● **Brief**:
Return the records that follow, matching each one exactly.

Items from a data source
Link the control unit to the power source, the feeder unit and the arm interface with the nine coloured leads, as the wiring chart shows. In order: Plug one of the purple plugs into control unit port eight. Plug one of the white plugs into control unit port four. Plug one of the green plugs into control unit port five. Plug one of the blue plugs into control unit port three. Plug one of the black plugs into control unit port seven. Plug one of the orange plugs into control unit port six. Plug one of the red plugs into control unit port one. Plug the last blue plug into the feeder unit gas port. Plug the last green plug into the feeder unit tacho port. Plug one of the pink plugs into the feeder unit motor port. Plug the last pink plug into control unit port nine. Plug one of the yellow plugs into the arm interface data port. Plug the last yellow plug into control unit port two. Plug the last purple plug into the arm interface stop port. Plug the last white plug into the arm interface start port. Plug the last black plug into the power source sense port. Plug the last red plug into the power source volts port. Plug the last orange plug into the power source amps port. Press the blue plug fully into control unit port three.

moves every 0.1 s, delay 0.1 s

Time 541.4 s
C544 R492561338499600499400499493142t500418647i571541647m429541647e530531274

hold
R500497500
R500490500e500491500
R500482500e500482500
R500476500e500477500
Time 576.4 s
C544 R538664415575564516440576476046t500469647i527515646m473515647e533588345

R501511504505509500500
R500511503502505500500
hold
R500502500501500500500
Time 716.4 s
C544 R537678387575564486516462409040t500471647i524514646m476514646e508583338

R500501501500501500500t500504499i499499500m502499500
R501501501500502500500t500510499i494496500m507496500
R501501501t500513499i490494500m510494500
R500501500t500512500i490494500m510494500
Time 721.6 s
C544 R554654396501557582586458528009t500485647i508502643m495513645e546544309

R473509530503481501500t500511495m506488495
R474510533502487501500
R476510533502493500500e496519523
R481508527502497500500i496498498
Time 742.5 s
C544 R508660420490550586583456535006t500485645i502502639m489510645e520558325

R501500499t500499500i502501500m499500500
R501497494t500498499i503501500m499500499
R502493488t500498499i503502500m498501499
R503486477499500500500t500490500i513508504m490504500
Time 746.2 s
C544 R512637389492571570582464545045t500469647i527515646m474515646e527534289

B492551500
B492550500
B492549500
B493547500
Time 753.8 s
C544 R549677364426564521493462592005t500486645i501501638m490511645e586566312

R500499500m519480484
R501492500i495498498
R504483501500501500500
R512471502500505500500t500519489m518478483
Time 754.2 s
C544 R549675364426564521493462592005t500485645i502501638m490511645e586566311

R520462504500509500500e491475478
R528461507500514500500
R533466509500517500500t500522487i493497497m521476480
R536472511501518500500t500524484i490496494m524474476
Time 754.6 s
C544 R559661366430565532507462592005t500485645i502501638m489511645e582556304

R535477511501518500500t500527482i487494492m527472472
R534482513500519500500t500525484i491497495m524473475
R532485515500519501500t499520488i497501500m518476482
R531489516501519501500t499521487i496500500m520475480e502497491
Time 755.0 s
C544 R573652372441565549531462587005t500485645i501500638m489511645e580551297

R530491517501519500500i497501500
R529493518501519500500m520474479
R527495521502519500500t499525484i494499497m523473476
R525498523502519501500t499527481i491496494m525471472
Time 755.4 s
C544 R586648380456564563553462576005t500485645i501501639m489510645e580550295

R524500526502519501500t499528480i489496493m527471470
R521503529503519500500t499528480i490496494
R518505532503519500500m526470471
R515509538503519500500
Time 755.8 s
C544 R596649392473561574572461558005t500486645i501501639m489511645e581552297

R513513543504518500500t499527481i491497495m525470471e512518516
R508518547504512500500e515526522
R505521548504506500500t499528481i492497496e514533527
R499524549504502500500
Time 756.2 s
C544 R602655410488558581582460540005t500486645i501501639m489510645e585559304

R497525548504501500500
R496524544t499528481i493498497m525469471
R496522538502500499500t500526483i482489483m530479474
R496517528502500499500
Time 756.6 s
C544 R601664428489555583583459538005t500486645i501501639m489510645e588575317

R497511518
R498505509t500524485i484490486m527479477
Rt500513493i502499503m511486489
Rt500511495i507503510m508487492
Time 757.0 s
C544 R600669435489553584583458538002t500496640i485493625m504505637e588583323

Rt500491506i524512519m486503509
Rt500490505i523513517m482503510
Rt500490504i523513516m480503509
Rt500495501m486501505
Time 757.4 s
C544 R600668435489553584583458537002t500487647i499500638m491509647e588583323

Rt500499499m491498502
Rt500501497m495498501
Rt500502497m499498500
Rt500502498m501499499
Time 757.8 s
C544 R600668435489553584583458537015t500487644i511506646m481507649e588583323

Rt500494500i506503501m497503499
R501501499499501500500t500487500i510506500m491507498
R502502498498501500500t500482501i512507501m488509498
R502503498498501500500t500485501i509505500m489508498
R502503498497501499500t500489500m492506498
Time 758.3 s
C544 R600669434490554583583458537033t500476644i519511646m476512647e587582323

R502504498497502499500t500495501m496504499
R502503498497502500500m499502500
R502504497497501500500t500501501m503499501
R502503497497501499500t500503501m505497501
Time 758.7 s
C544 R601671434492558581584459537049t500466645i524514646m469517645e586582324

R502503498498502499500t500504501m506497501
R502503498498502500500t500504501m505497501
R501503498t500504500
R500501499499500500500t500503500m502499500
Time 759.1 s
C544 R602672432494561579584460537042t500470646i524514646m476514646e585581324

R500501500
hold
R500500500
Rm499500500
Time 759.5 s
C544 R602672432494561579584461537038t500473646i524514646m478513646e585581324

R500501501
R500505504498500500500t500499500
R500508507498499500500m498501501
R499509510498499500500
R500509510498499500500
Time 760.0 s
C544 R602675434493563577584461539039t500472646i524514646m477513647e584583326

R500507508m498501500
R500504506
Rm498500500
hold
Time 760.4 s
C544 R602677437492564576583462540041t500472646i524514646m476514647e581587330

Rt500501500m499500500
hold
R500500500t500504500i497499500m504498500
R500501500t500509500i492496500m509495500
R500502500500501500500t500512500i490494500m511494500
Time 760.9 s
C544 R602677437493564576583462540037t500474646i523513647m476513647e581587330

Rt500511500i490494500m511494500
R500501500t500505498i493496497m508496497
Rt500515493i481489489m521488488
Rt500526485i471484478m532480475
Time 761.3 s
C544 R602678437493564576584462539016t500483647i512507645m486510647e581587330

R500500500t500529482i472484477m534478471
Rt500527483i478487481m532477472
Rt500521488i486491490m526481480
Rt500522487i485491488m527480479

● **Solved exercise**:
Link the control unit to the power source, the feeder unit and the arm interface with the nine coloured leads, as the wiring chart shows. In order: Plug one of the purple plugs into control unit port eight. Plug one of the white plugs into control unit port four. Plug one of the green plugs into control unit port five. Plug one of the blue plugs into control unit port three. Plug one of the black plugs into control unit port seven. Plug one of the orange plugs into control unit port six. Plug one of the red plugs into control unit port one. Plug the last blue plug into the feeder unit gas port. Plug the last green plug into the feeder unit tacho port. Plug one of the pink plugs into the feeder unit motor port. Plug the last pink plug into control unit port nine. Plug one of the yellow plugs into the arm interface data port. Plug the last yellow plug into control unit port two. Plug the last purple plug into the arm interface stop port. Plug the last white plug into the arm interface start port. Plug the last black plug into the power source sense port. Plug the last red plug into the power source volts port. Plug the last orange plug into the power source amps port. Press the blue plug fully into control unit port three.

moves every 0.1 s, delay 0.1 s

Time 541.4 s
C544 R492561338499600499400499493142t500418647i571541647m429541647e530531274

hold
R500497500
R500490500e500491500
R500482500e500482500
R500476500e500477500
Time 576.4 s
C544 R538664415575564516440576476046t500469647i527515646m473515647e533588345

R501511504505509500500
R500511503502505500500
hold
R500502500501500500500
Time 716.4 s
C544 R537678387575564486516462409040t500471647i524514646m476514646e508583338

R500501501500501500500t500504499i499499500m502499500
R501501501500502500500t500510499i494496500m507496500
R501501501t500513499i490494500m510494500
R500501500t500512500i490494500m510494500
Time 721.6 s
C544 R554654396501557582586458528009t500485647i508502643m495513645e546544309

R473509530503481501500t500511495m506488495
R474510533502487501500
R476510533502493500500e496519523
R481508527502497500500i496498498
Time 742.5 s
C544 R508660420490550586583456535006t500485645i502502639m489510645e520558325

R501500499t500499500i502501500m499500500
R501497494t500498499i503501500m499500499
R502493488t500498499i503502500m498501499
R503486477499500500500t500490500i513508504m490504500
Time 746.2 s
C544 R512637389492571570582464545045t500469647i527515646m474515646e527534289

B492551500
B492550500
B492549500
B493547500
Time 753.8 s
C544 R549677364426564521493462592005t500486645i501501638m490511645e586566312

R500499500m519480484
R501492500i495498498
R504483501500501500500
R512471502500505500500t500519489m518478483
Time 754.2 s
C544 R549675364426564521493462592005t500485645i502501638m490511645e586566311

R520462504500509500500e491475478
R528461507500514500500
R533466509500517500500t500522487i493497497m521476480
R536472511501518500500t500524484i490496494m524474476
Time 754.6 s
C544 R559661366430565532507462592005t500485645i502501638m489511645e582556304

R535477511501518500500t500527482i487494492m527472472
R534482513500519500500t500525484i491497495m524473475
R532485515500519501500t499520488i497501500m518476482
R531489516501519501500t499521487i496500500m520475480e502497491
Time 755.0 s
C544 R573652372441565549531462587005t500485645i501500638m489511645e580551297

R530491517501519500500i497501500
R529493518501519500500m520474479
R527495521502519500500t499525484i494499497m523473476
R525498523502519501500t499527481i491496494m525471472
Time 755.4 s
C544 R586648380456564563553462576005t500485645i501501639m489510645e580550295

R524500526502519501500t499528480i489496493m527471470
R521503529503519500500t499528480i490496494
R518505532503519500500m526470471
R515509538503519500500
Time 755.8 s
C544 R596649392473561574572461558005t500486645i501501639m489511645e581552297

R513513543504518500500t499527481i491497495m525470471e512518516
R508518547504512500500e515526522
R505521548504506500500t499528481i492497496e514533527
R499524549504502500500
Time 756.2 s
C544 R602655410488558581582460540005t500486645i501501639m489510645e585559304

R497525548504501500500
R496524544t499528481i493498497m525469471
R496522538502500499500t500526483i482489483m530479474
R496517528502500499500
Time 756.6 s
C544 R601664428489555583583459538005t500486645i501501639m489510645e588575317

R497511518
R498505509t500524485i484490486m527479477
Rt500513493i502499503m511486489
Rt500511495i507503510m508487492
Time 757.0 s
C544 R600669435489553584583458538002t500496640i485493625m504505637e588583323

Rt500491506i524512519m486503509
Rt500490505i523513517m482503510
Rt500490504i523513516m480503509
Rt500495501m486501505
Time 757.4 s
C544 R600668435489553584583458537002t500487647i499500638m491509647e588583323

Rt500499499m491498502
Rt500501497m495498501
Rt500502497m499498500
Rt500502498m501499499
Time 757.8 s
C544 R600668435489553584583458537015t500487644i511506646m481507649e588583323

Rt500494500i506503501m497503499
R501501499499501500500t500487500i510506500m491507498
R502502498498501500500t500482501i512507501m488509498
R502503498498501500500t500485501i509505500m489508498
R502503498497501499500t500489500m492506498
Time 758.3 s
C544 R600669434490554583583458537033t500476644i519511646m476512647e587582323

R502504498497502499500t500495501m496504499
R502503498497502500500m499502500
R502504497497501500500t500501501m503499501
R502503497497501499500t500503501m505497501
Time 758.7 s
C544 R601671434492558581584459537049t500466645i524514646m469517645e586582324

R502503498498502499500t500504501m506497501
R502503498498502500500t500504501m505497501
R501503498t500504500
R500501499499500500500t500503500m502499500
Time 759.1 s
C544 R602672432494561579584460537042t500470646i524514646m476514646e585581324

R500501500
hold
R500500500
Rm499500500
Time 759.5 s
C544 R602672432494561579584461537038t500473646i524514646m478513646e585581324

R500501501
R500505504498500500500t500499500
R500508507498499500500m498501501
R499509510498499500500
R500509510498499500500
Time 760.0 s
C544 R602675434493563577584461539039t500472646i524514646m477513647e584583326

R500507508m498501500
R500504506
Rm498500500
hold
Time 760.4 s
C544 R602677437492564576583462540041t500472646i524514646m476514647e581587330

Rt500501500m499500500
hold
R500500500t500504500i497499500m504498500
R500501500t500509500i492496500m509495500
R500502500500501500500t500512500i490494500m511494500
Time 760.9 s
C544 R602677437493564576583462540037t500474646i523513647m476513647e581587330

Rt500511500i490494500m511494500
R500501500t500505498i493496497m508496497
Rt500515493i481489489m521488488
Rt500526485i471484478m532480475
Time 761.3 s
C544 R602678437493564576584462539016t500483647i512507645m486510647e581587330

R500500500t500529482i472484477m534478471
Rt500527483i478487481m532477472
Rt500521488i486491490m526481480
Rt500522487i485491488m527480479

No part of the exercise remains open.